Für LH Günther Platter sind aber nicht die Nächtigungszahlen allein entscheidend. "Viel wichtiger ist, dass die Wertschöpfung nach der  Berechnung des MCI Tourismus um 2,3 Prozent auf 1,9 Milliarden Euro zugelegt hat."

Sommer ein Erfolg

„Das Ergebnis im heurigen Sommer ist erfreulich, zumal es eine langfristige Entwicklung fortsetzt“, resümiert Tirol Werbung-Geschäftsführer Florian Phleps. Seit 2009 gehen die Nächtigungszahlen im Sommer kontinuierlich nach oben. "Der Aktivurlaub in den Bergen liegt im Trend.“ Wichtig sei außerdem, dass dieses Wachstum nicht auf einer Steigerung der Kapazitäten, sondern der Auslastung beruhe. „Im langjährigen Vergleich ist die Bettenzahl im Land rückläufig und hat in den vergangenen zehn Jahren um 3,9 Prozent auf 330.000 abgenommen“, so Phleps.

Wirtschaftlicher Erfolg

„Rund die Hälfte ist mit dem wirtschaftlichen Erfolg zufrieden, 29 Prozent sind sogar sehr zufrieden“, zitiert Mario Gerber, Spartenobmann der Hotellerie in der Wirtschaftskammer Tirol aus dem aktuellen Tourismusbarometer. Laut dieser repräsentativen Umfrage unter Tirols Unterkunftsbetrieben sind lediglich 13 Prozent mit der Sommersaison nicht zufrieden. Mario Gerber: „Wir sehen klar, dass der Sommer einen zunehmenden Beitrag zur positiven Gesamtbilanz des Tiroler Tourismus leistet.“

Ausblick auf den Winter

Was die Buchungslage für die kommende Wintersaison betrifft, ist die Branche zuversichtlich. Acht von zehn Betrieben sind laut Tourismusbarometer aktuell gleich gut oder sogar besser gebucht als im Vorjahr. 
Trotz dieser Rahmenbedingungen sind die Umsatzerwartungen für den kommenden Winter etwas gedämpfter als zuletzt. 55 Prozent der Betriebe gehen davon aus, das Ergebnis vom vorigen Winter halten zu können. 22 Prozent rechnen mit einem Umsatzplus, 15 Prozent mit einem Minus.
Hinzu kommen betriebliche Herausforderungen. Gerber: „Uns Unternehmer beschäftigt vor allem die Mitarbeitersuche. Diese sehen gerade in der gehobenen Hotellerie zwei Drittel unserer Betriebe als großes oder sogar sehr großes Problem.“


Flughafen muss bleiben.

Sowohl LH Günther Platter, als auch GF Florian Phleps und Mario Gerber sind sich einig, dass der Flughafen Innsbruck als Motor des Tiroler Tourismus ausgebaut und erhalten bleiben muss.
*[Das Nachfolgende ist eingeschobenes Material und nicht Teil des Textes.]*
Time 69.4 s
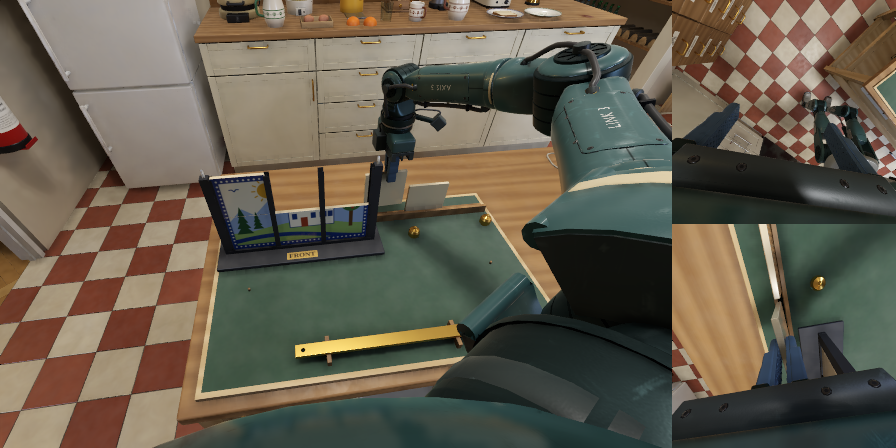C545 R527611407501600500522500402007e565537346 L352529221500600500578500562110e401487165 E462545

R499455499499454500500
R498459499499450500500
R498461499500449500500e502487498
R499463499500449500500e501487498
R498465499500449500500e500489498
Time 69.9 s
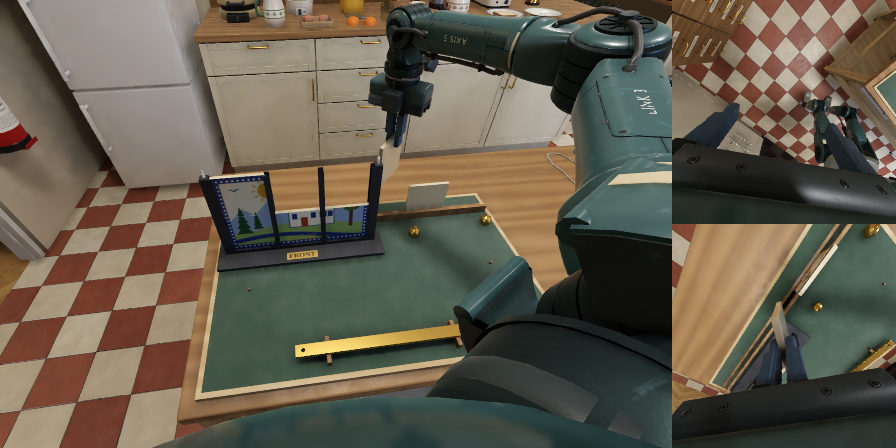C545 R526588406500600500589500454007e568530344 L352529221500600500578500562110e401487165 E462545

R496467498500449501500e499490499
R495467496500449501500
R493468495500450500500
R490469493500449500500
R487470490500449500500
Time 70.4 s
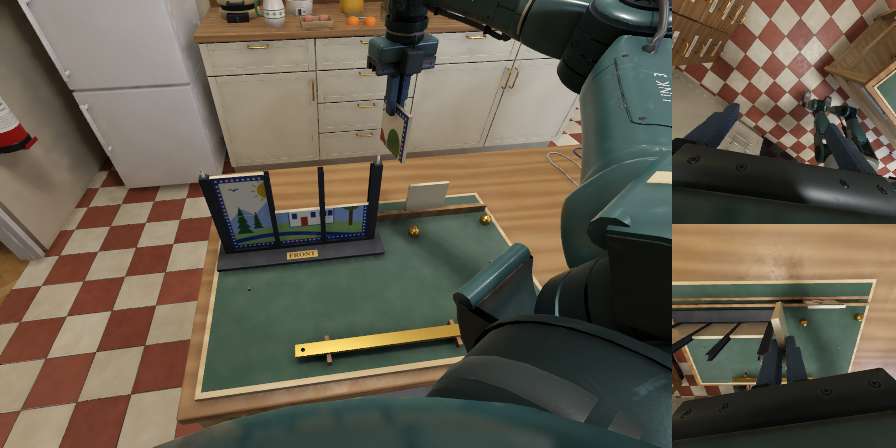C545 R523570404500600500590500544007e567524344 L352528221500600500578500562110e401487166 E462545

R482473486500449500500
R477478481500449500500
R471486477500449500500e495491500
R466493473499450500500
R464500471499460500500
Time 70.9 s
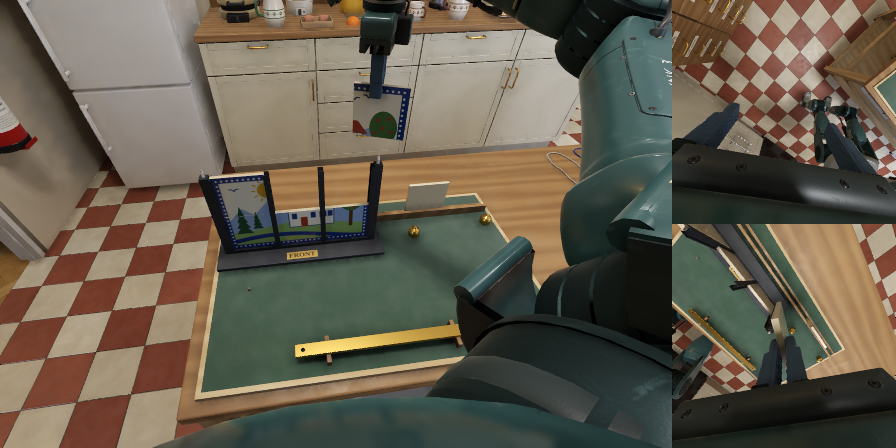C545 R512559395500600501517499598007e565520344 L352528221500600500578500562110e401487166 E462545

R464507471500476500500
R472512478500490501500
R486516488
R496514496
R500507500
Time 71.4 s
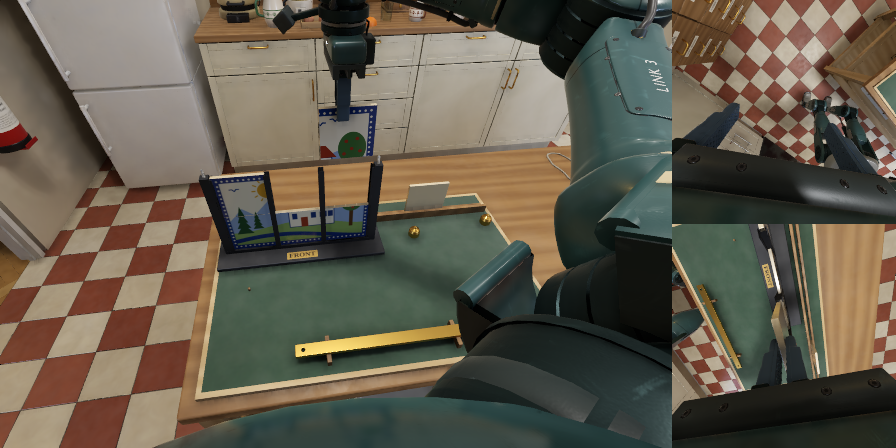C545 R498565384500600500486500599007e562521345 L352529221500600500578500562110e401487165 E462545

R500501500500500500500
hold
Weiter Infos zum Flughafen finden sie hier:

Zahlen, Fakten

Wachstumsmotor des Tiroler Tourismus bleiben im heurigen Sommer einmal mehr die deutschen Gäste, auf deren Konto rund jede zweite Nächtigung in Tirol geht. Deren Übernachtungen legten um 2,0 Prozent auf 10,8 Millionen zu. Auch die Übernachtungen niederländischer Gäste stiegen um 4,7 Prozent auf 1,5 Millionen. Österreicher nächtigten rund zwei Millionen Mal in Tirol, was unter dem Strich ein kleines Minus von 0,2 Prozent bedeutet.
Bemerkenswert: mittlerweile ist Tirol  die wichtigste und am stärksten wachsende Herkunftsregion unter den österreichischen Bundesländern. Knapp 400.000 Übernachtungen von Tirolern u im bisherigen Sommer bedeuten einen Wert, der nur knapp hinter jenem von Märkten wie Frankreich oder Großbritannien liegt.
Aus letzterem Markt gab es absolut betrachtet den größten Rückgang. Die Nächtigungen britischer Gäste sanken um 28.000 (-6,5%) auf etwas mehr als 400.000. Auslöser ist neben dem schwachen Pfund vor allem die Unsicherheit rund um den Brexit.